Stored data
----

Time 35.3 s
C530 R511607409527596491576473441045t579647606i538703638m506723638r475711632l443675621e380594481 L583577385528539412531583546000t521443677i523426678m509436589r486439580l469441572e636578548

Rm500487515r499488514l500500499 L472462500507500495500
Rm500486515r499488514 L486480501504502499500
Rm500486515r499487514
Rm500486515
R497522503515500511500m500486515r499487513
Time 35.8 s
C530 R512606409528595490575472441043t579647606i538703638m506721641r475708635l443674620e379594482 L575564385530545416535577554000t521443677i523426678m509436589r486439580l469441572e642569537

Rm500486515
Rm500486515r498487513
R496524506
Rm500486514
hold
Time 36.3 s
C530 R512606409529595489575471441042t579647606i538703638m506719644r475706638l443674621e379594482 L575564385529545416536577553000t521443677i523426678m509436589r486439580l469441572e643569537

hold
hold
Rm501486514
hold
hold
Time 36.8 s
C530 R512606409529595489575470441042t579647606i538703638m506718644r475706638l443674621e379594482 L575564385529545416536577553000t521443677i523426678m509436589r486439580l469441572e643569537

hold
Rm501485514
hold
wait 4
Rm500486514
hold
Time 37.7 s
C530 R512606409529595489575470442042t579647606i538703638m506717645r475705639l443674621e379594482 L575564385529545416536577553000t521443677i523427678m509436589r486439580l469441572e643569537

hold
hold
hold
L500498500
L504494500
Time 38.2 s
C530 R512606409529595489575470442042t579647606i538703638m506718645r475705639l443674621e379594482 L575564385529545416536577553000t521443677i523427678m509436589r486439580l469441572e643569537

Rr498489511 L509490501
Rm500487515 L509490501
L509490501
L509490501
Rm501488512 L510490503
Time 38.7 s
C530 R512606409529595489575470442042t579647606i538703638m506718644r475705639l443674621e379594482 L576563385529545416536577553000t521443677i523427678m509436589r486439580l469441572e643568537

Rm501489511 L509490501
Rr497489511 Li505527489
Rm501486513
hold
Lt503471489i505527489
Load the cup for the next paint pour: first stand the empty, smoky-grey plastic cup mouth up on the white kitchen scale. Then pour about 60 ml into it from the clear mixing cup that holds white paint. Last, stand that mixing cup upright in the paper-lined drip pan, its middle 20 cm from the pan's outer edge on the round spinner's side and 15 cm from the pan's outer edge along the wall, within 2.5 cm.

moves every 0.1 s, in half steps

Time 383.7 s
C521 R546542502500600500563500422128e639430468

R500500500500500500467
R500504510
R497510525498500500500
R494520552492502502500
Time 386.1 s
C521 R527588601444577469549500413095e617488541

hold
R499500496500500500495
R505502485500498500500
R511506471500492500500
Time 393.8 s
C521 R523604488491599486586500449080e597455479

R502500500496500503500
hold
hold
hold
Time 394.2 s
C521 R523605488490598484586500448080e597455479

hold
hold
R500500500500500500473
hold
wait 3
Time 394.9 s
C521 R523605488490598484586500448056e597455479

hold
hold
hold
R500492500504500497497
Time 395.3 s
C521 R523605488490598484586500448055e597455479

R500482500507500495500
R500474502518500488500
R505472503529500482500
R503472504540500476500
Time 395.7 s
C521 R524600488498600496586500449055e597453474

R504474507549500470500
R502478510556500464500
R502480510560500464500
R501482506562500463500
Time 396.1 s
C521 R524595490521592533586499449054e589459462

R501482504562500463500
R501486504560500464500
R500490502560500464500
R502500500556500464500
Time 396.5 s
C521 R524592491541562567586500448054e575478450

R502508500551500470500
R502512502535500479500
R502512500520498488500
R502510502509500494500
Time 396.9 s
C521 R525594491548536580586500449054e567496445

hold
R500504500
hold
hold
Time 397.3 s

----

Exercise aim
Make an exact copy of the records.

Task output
Time 35.3 s
C530 R511607409527596491576473441045t579647606i538703638m506723638r475711632l443675621e380594481 L583577385528539412531583546000t521443677i523426678m509436589r486439580l469441572e636578548

Rm500487515r499488514l500500499 L472462500507500495500
Rm500486515r499488514 L486480501504502499500
Rm500486515r499487514
Rm500486515
R497522503515500511500m500486515r499487513
Time 35.8 s
C530 R512606409528595490575472441043t579647606i538703638m506721641r475708635l443674620e379594482 L575564385530545416535577554000t521443677i523426678m509436589r486439580l469441572e642569537

Rm500486515
Rm500486515r498487513
R496524506
Rm500486514
hold
Time 36.3 s
C530 R512606409529595489575471441042t579647606i538703638m506719644r475706638l443674621e379594482 L575564385529545416536577553000t521443677i523426678m509436589r486439580l469441572e643569537

hold
hold
Rm501486514
hold
hold
Time 36.8 s
C530 R512606409529595489575470441042t579647606i538703638m506718644r475706638l443674621e379594482 L575564385529545416536577553000t521443677i523426678m509436589r486439580l469441572e643569537

hold
Rm501485514
hold
wait 4
Rm500486514
hold
Time 37.7 s
C530 R512606409529595489575470442042t579647606i538703638m506717645r475705639l443674621e379594482 L575564385529545416536577553000t521443677i523427678m509436589r486439580l469441572e643569537

hold
hold
hold
L500498500
L504494500
Time 38.2 s
C530 R512606409529595489575470442042t579647606i538703638m506718645r475705639l443674621e379594482 L575564385529545416536577553000t521443677i523427678m509436589r486439580l469441572e643569537

Rr498489511 L509490501
Rm500487515 L509490501
L509490501
L509490501
Rm501488512 L510490503
Time 38.7 s
C530 R512606409529595489575470442042t579647606i538703638m506718644r475705639l443674621e379594482 L576563385529545416536577553000t521443677i523427678m509436589r486439580l469441572e643568537

Rm501489511 L509490501
Rr497489511 Li505527489
Rm501486513
hold
Lt503471489i505527489
Load the cup for the next paint pour: first stand the empty, smoky-grey plastic cup mouth up on the white kitchen scale. Then pour about 60 ml into it from the clear mixing cup that holds white paint. Last, stand that mixing cup upright in the paper-lined drip pan, its middle 20 cm from the pan's outer edge on the round spinner's side and 15 cm from the pan's outer edge along the wall, within 2.5 cm.

moves every 0.1 s, in half steps

Time 383.7 s
C521 R546542502500600500563500422128e639430468

R500500500500500500467
R500504510
R497510525498500500500
R494520552492502502500
Time 386.1 s
C521 R527588601444577469549500413095e617488541

hold
R499500496500500500495
R505502485500498500500
R511506471500492500500
Time 393.8 s
C521 R523604488491599486586500449080e597455479

R502500500496500503500
hold
hold
hold
Time 394.2 s
C521 R523605488490598484586500448080e597455479

hold
hold
R500500500500500500473
hold
wait 3
Time 394.9 s
C521 R523605488490598484586500448056e597455479

hold
hold
hold
R500492500504500497497
Time 395.3 s
C521 R523605488490598484586500448055e597455479

R500482500507500495500
R500474502518500488500
R505472503529500482500
R503472504540500476500
Time 395.7 s
C521 R524600488498600496586500449055e597453474

R504474507549500470500
R502478510556500464500
R502480510560500464500
R501482506562500463500
Time 396.1 s
C521 R524595490521592533586499449054e589459462

R501482504562500463500
R501486504560500464500
R500490502560500464500
R502500500556500464500
Time 396.5 s
C521 R524592491541562567586500448054e575478450

R502508500551500470500
R502512502535500479500
R502512500520498488500
R502510502509500494500
Time 396.9 s
C521 R525594491548536580586500449054e567496445

hold
R500504500
hold
hold
Time 397.3 s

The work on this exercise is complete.